Application-Centric Use of Centralized Logging

Centralized logging (discussed elsewhere) becomes more powerful with good application log practices. From a troubleshooting point of view, focus on:

• Filtering logs by:
• Namespace, app label, version, pod.
• Searching for:
• Error-level logs around the time of the problem.
• Correlation IDs or request IDs (if your application propagates them).

Example queries in a logging UI might include:

• All error logs for app myapp in the last 15 minutes.
• All logs containing a particular user ID, transaction ID, or request path.

Application-level tips:

• Emit meaningful error messages and contextual data at error boundaries.
• Avoid logging sensitive data; rely on correlation IDs for tracing problems end-to-end.

Practical Debugging Scenarios

To consolidate the concepts, here are representative patterns and targeted actions.

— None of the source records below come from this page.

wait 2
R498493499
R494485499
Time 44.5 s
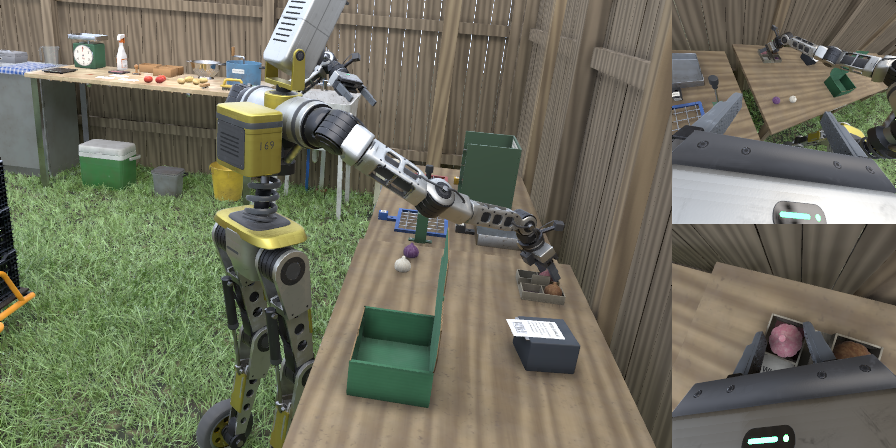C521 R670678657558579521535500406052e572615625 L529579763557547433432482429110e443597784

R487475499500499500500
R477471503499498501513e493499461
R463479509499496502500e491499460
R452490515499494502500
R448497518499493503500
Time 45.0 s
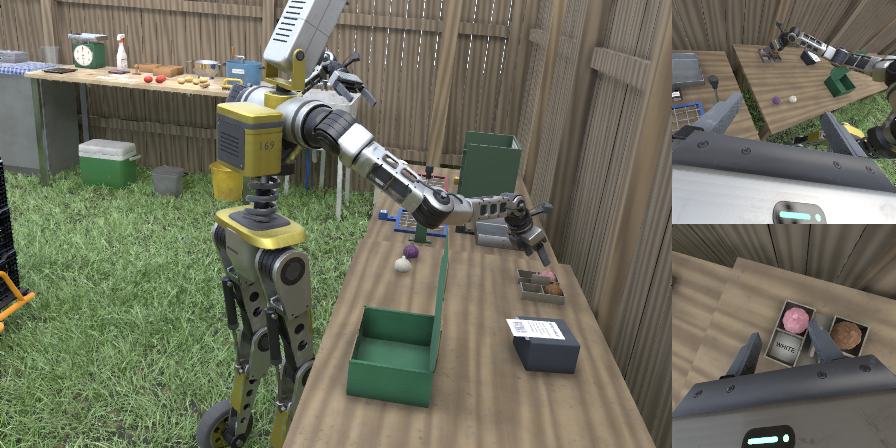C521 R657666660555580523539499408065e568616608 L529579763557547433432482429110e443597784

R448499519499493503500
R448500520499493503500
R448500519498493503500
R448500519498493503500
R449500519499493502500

Scenario 1: Application Not Starting After New Deploy

Symptoms:

• New Deployment rolled out.
• Pods in CrashLoopBackOff.

Actions:

1. oc get pods (identify new pods).
2. oc logs --previous <pod> (capture startup logs).
3. Compare environment and image between working and broken revisions:
• oc rollout history deploy/myapp
• oc describe deploy myapp
4. If config-related:
• Fix ConfigMap/Secret or env vars.
• Redeploy and verify.

Scenario 2: Application Suddenly Slow Under Load

Symptoms:

• Increased response times.
• Some requests timing out.
• No recent deployments.

Actions:

1. Check metrics for:
• CPU and memory usage of pods.
• Request rate and error rate.
2. Look for:
• CPU throttling (near or at limit).
• OOMKilled restarts.
3. Evaluate scaling:
• Is Horizontal Pod Autoscaling in place and working?
4. Use tracing (if available) or logs to see which operations are slow.
5. Adjust:
• Resource requests/limits.
• Application code / queries.
• Autoscaling thresholds.

Scenario 3: Some Requests Fail, Others Succeed

Symptoms:

• Intermittent 5xx or 503.
• Only some users affected.

Actions:

1. Check pod readiness and restarts:
• oc get pods
• oc describe pod <pod>
2. Examine logs for specific pods with errors around the same time.
3. Check if:
• Only specific pods misbehave (e.g., one pod misconfigured, others fine).
• Errors correlate with particular routes/paths.
4. Drain or delete problematic pod(s) and observe:
• If problem disappears, inspect configuration differences.

Building Troubleshooting into Your Development Process

The most effective troubleshooting is prepared:

• Design applications with:
• Clear and consistent logging (levels, structure, correlation IDs).
• Health endpoints suitable for probes and manual checks.
• Configurations externalized and observable (e.g., logging config at startup).
• Include:
• Synthetic tests and dashboards targeting key endpoints.
• Alerts on critical error rates and latencies.

In OpenShift, this means:

• Leveraging the platform’s logging and monitoring but making sure your application exposes enough meaningful signals.
• Using oc and the console not only when something breaks, but also during development and testing, so the troubleshooting process becomes familiar and repeatable.

By combining logs, metrics, traces, and the runtime inspection tools shown here, you can methodically track down most application-level issues on OpenShift.